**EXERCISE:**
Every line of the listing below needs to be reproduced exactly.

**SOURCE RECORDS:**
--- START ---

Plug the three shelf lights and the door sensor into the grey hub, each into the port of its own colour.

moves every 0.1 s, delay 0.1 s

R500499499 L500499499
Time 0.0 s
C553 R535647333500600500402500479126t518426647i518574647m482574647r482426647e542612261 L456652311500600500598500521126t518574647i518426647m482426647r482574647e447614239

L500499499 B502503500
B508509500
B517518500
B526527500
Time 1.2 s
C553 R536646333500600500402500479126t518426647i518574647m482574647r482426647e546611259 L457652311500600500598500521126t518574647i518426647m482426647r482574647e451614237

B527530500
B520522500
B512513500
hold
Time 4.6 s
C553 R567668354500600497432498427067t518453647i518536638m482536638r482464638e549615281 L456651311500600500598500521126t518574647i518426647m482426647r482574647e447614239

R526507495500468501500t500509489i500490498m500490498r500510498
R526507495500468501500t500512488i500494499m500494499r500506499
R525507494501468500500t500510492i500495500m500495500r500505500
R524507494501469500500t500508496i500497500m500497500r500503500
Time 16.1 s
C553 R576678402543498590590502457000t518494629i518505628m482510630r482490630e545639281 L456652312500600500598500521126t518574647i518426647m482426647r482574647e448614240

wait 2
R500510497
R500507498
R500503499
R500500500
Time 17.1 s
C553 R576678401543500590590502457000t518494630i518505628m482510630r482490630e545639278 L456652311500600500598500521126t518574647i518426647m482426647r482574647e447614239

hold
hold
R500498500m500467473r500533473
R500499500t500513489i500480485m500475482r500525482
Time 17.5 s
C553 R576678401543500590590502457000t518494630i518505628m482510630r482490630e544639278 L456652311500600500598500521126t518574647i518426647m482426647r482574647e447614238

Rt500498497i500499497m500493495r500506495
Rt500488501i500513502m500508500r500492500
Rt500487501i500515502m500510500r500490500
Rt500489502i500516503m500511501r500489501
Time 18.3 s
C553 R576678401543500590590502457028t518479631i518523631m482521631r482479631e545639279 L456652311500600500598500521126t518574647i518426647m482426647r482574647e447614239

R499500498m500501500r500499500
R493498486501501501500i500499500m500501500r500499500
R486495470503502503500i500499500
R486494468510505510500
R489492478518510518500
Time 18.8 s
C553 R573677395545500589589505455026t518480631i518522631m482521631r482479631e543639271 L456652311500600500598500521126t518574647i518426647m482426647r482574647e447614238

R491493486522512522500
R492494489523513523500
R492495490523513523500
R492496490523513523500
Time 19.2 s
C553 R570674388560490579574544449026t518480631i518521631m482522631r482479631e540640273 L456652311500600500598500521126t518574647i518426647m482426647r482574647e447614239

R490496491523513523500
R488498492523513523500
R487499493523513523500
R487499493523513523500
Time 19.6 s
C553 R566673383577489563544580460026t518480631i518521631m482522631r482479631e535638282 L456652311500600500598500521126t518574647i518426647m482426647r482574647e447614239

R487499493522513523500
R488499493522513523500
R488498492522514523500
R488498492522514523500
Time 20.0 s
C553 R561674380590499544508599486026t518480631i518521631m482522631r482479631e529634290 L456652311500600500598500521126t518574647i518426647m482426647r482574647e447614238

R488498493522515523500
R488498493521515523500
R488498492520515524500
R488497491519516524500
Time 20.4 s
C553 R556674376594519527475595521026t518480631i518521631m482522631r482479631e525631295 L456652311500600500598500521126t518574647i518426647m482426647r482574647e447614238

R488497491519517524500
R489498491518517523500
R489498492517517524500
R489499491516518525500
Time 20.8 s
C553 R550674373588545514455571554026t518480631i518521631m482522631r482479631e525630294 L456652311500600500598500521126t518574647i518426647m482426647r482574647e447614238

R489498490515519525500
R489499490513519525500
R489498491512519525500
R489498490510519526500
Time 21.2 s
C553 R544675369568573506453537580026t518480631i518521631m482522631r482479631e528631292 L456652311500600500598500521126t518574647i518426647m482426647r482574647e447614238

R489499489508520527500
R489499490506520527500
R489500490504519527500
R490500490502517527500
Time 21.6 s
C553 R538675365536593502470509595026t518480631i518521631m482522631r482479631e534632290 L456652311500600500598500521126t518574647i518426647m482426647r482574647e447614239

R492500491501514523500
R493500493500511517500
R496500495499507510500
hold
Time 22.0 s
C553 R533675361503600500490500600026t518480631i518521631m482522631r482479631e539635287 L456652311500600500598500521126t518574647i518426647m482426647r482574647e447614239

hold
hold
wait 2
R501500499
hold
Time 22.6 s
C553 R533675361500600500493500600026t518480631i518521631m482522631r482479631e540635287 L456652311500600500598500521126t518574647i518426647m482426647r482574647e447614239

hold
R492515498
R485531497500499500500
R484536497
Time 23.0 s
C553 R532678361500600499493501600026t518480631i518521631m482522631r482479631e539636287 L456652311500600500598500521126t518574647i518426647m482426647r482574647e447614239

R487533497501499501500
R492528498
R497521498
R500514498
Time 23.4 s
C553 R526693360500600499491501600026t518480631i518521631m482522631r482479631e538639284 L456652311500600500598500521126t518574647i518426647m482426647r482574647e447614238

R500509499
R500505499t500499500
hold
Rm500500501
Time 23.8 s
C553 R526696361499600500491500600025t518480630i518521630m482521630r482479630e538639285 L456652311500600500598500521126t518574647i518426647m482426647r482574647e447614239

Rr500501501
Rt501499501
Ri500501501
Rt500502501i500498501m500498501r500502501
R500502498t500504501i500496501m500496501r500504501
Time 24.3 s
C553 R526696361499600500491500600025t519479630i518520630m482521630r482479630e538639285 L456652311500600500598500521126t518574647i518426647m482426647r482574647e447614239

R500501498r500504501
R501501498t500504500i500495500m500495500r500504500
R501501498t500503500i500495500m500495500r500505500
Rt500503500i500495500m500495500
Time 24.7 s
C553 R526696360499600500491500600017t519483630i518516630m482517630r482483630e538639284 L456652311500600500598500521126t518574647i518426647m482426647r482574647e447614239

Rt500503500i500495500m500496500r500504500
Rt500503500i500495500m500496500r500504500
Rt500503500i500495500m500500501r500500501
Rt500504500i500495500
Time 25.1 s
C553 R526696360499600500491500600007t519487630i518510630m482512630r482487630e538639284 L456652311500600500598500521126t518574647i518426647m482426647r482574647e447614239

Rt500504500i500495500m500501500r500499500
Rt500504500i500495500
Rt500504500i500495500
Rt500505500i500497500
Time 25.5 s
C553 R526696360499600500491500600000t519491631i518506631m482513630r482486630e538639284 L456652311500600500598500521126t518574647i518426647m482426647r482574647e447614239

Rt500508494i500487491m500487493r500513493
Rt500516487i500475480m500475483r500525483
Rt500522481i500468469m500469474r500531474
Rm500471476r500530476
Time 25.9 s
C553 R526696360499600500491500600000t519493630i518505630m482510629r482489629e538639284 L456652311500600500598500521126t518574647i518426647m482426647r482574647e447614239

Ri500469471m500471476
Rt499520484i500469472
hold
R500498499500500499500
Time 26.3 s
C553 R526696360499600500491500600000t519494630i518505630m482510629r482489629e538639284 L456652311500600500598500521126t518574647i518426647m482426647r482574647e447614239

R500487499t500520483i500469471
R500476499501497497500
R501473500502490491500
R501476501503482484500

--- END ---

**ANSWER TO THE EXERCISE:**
Plug the three shelf lights and the door sensor into the grey hub, each into the port of its own colour.

moves every 0.1 s, delay 0.1 s

R500499499 L500499499
Time 0.0 s
C553 R535647333500600500402500479126t518426647i518574647m482574647r482426647e542612261 L456652311500600500598500521126t518574647i518426647m482426647r482574647e447614239

L500499499 B502503500
B508509500
B517518500
B526527500
Time 1.2 s
C553 R536646333500600500402500479126t518426647i518574647m482574647r482426647e546611259 L457652311500600500598500521126t518574647i518426647m482426647r482574647e451614237

B527530500
B520522500
B512513500
hold
Time 4.6 s
C553 R567668354500600497432498427067t518453647i518536638m482536638r482464638e549615281 L456651311500600500598500521126t518574647i518426647m482426647r482574647e447614239

R526507495500468501500t500509489i500490498m500490498r500510498
R526507495500468501500t500512488i500494499m500494499r500506499
R525507494501468500500t500510492i500495500m500495500r500505500
R524507494501469500500t500508496i500497500m500497500r500503500
Time 16.1 s
C553 R576678402543498590590502457000t518494629i518505628m482510630r482490630e545639281 L456652312500600500598500521126t518574647i518426647m482426647r482574647e448614240

wait 2
R500510497
R500507498
R500503499
R500500500
Time 17.1 s
C553 R576678401543500590590502457000t518494630i518505628m482510630r482490630e545639278 L456652311500600500598500521126t518574647i518426647m482426647r482574647e447614239

hold
hold
R500498500m500467473r500533473
R500499500t500513489i500480485m500475482r500525482
Time 17.5 s
C553 R576678401543500590590502457000t518494630i518505628m482510630r482490630e544639278 L456652311500600500598500521126t518574647i518426647m482426647r482574647e447614238

Rt500498497i500499497m500493495r500506495
Rt500488501i500513502m500508500r500492500
Rt500487501i500515502m500510500r500490500
Rt500489502i500516503m500511501r500489501
Time 18.3 s
C553 R576678401543500590590502457028t518479631i518523631m482521631r482479631e545639279 L456652311500600500598500521126t518574647i518426647m482426647r482574647e447614239

R499500498m500501500r500499500
R493498486501501501500i500499500m500501500r500499500
R486495470503502503500i500499500
R486494468510505510500
R489492478518510518500
Time 18.8 s
C553 R573677395545500589589505455026t518480631i518522631m482521631r482479631e543639271 L456652311500600500598500521126t518574647i518426647m482426647r482574647e447614238

R491493486522512522500
R492494489523513523500
R492495490523513523500
R492496490523513523500
Time 19.2 s
C553 R570674388560490579574544449026t518480631i518521631m482522631r482479631e540640273 L456652311500600500598500521126t518574647i518426647m482426647r482574647e447614239

R490496491523513523500
R488498492523513523500
R487499493523513523500
R487499493523513523500
Time 19.6 s
C553 R566673383577489563544580460026t518480631i518521631m482522631r482479631e535638282 L456652311500600500598500521126t518574647i518426647m482426647r482574647e447614239

R487499493522513523500
R488499493522513523500
R488498492522514523500
R488498492522514523500
Time 20.0 s
C553 R561674380590499544508599486026t518480631i518521631m482522631r482479631e529634290 L456652311500600500598500521126t518574647i518426647m482426647r482574647e447614238

R488498493522515523500
R488498493521515523500
R488498492520515524500
R488497491519516524500
Time 20.4 s
C553 R556674376594519527475595521026t518480631i518521631m482522631r482479631e525631295 L456652311500600500598500521126t518574647i518426647m482426647r482574647e447614238

R488497491519517524500
R489498491518517523500
R489498492517517524500
R489499491516518525500
Time 20.8 s
C553 R550674373588545514455571554026t518480631i518521631m482522631r482479631e525630294 L456652311500600500598500521126t518574647i518426647m482426647r482574647e447614238

R489498490515519525500
R489499490513519525500
R489498491512519525500
R489498490510519526500
Time 21.2 s
C553 R544675369568573506453537580026t518480631i518521631m482522631r482479631e528631292 L456652311500600500598500521126t518574647i518426647m482426647r482574647e447614238

R489499489508520527500
R489499490506520527500
R489500490504519527500
R490500490502517527500
Time 21.6 s
C553 R538675365536593502470509595026t518480631i518521631m482522631r482479631e534632290 L456652311500600500598500521126t518574647i518426647m482426647r482574647e447614239

R492500491501514523500
R493500493500511517500
R496500495499507510500
hold
Time 22.0 s
C553 R533675361503600500490500600026t518480631i518521631m482522631r482479631e539635287 L456652311500600500598500521126t518574647i518426647m482426647r482574647e447614239

hold
hold
wait 2
R501500499
hold
Time 22.6 s
C553 R533675361500600500493500600026t518480631i518521631m482522631r482479631e540635287 L456652311500600500598500521126t518574647i518426647m482426647r482574647e447614239

hold
R492515498
R485531497500499500500
R484536497
Time 23.0 s
C553 R532678361500600499493501600026t518480631i518521631m482522631r482479631e539636287 L456652311500600500598500521126t518574647i518426647m482426647r482574647e447614239

R487533497501499501500
R492528498
R497521498
R500514498
Time 23.4 s
C553 R526693360500600499491501600026t518480631i518521631m482522631r482479631e538639284 L456652311500600500598500521126t518574647i518426647m482426647r482574647e447614238

R500509499
R500505499t500499500
hold
Rm500500501
Time 23.8 s
C553 R526696361499600500491500600025t518480630i518521630m482521630r482479630e538639285 L456652311500600500598500521126t518574647i518426647m482426647r482574647e447614239

Rr500501501
Rt501499501
Ri500501501
Rt500502501i500498501m500498501r500502501
R500502498t500504501i500496501m500496501r500504501
Time 24.3 s
C553 R526696361499600500491500600025t519479630i518520630m482521630r482479630e538639285 L456652311500600500598500521126t518574647i518426647m482426647r482574647e447614239

R500501498r500504501
R501501498t500504500i500495500m500495500r500504500
R501501498t500503500i500495500m500495500r500505500
Rt500503500i500495500m500495500
Time 24.7 s
C553 R526696360499600500491500600017t519483630i518516630m482517630r482483630e538639284 L456652311500600500598500521126t518574647i518426647m482426647r482574647e447614239

Rt500503500i500495500m500496500r500504500
Rt500503500i500495500m500496500r500504500
Rt500503500i500495500m500500501r500500501
Rt500504500i500495500
Time 25.1 s
C553 R526696360499600500491500600007t519487630i518510630m482512630r482487630e538639284 L456652311500600500598500521126t518574647i518426647m482426647r482574647e447614239

Rt500504500i500495500m500501500r500499500
Rt500504500i500495500
Rt500504500i500495500
Rt500505500i500497500
Time 25.5 s
C553 R526696360499600500491500600000t519491631i518506631m482513630r482486630e538639284 L456652311500600500598500521126t518574647i518426647m482426647r482574647e447614239

Rt500508494i500487491m500487493r500513493
Rt500516487i500475480m500475483r500525483
Rt500522481i500468469m500469474r500531474
Rm500471476r500530476
Time 25.9 s
C553 R526696360499600500491500600000t519493630i518505630m482510629r482489629e538639284 L456652311500600500598500521126t518574647i518426647m482426647r482574647e447614239

Ri500469471m500471476
Rt499520484i500469472
hold
R500498499500500499500
Time 26.3 s
C553 R526696360499600500491500600000t519494630i518505630m482510629r482489629e538639284 L456652311500600500598500521126t518574647i518426647m482426647r482574647e447614239

R500487499t500520483i500469471
R500476499501497497500
R501473500502490491500
R501476501503482484500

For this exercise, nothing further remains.